FriendliAI Partners with NVIDIA on Nemotron 3 for Agentic AI Inference

December 19, 2025 by staff

Redwood City, CA – FriendliAI, an AI inference platform company, announced a partnership with NVIDIA to launch the Nemotron 3 model family, available on FriendliAI’s Dedicated Endpoints. Developers can deploy Nemotron 3 models on FriendliAI’s inference platform.

Highlights include:

Up to 13× faster token generation via hybrid Mamba-Transformer MoE architecture and multi-token prediction (MTP) technique
MoE routing for reduced compute load and real-time latency
Leading accuracy on SWE Bench, GPQA Diamond, AIME 2025, Humanity Last Exam, IFBench, RULER, and Arena Hard
Fully open weights, datasets, and recipes for maximum transparency and control

“The combination of NVIDIA’s Nemotron 3 Nano and FriendliAI’s platform represents a milestone in unlocking the promise of agentic AI,” said Byung-Gon Chun, Founder and CEO of FriendliAI. “Efficient, affordable inference is fundamental to deploying agentic AI at scale, and our commitment to performance and scalability makes that possible.”

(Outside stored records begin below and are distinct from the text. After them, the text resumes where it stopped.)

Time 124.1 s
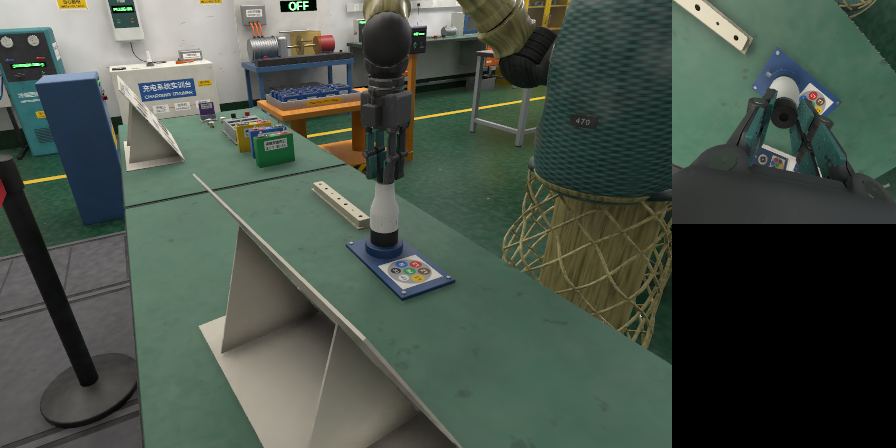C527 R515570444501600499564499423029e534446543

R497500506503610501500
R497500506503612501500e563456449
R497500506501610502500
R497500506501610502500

NVIDIA’s Nemotron 3 is a family of reasoning models designed for agentic AI and reasoning-intensive applications in fields, such as software development, retail, finance, and cybersecurity. The fully open, small language MoE model is purpose-built to deliver exceptional reasoning performance while maintaining the efficiency required for production use.

Inference speed is crucial for agentic AI because it enables real time interaction, scalability and cost efficiency.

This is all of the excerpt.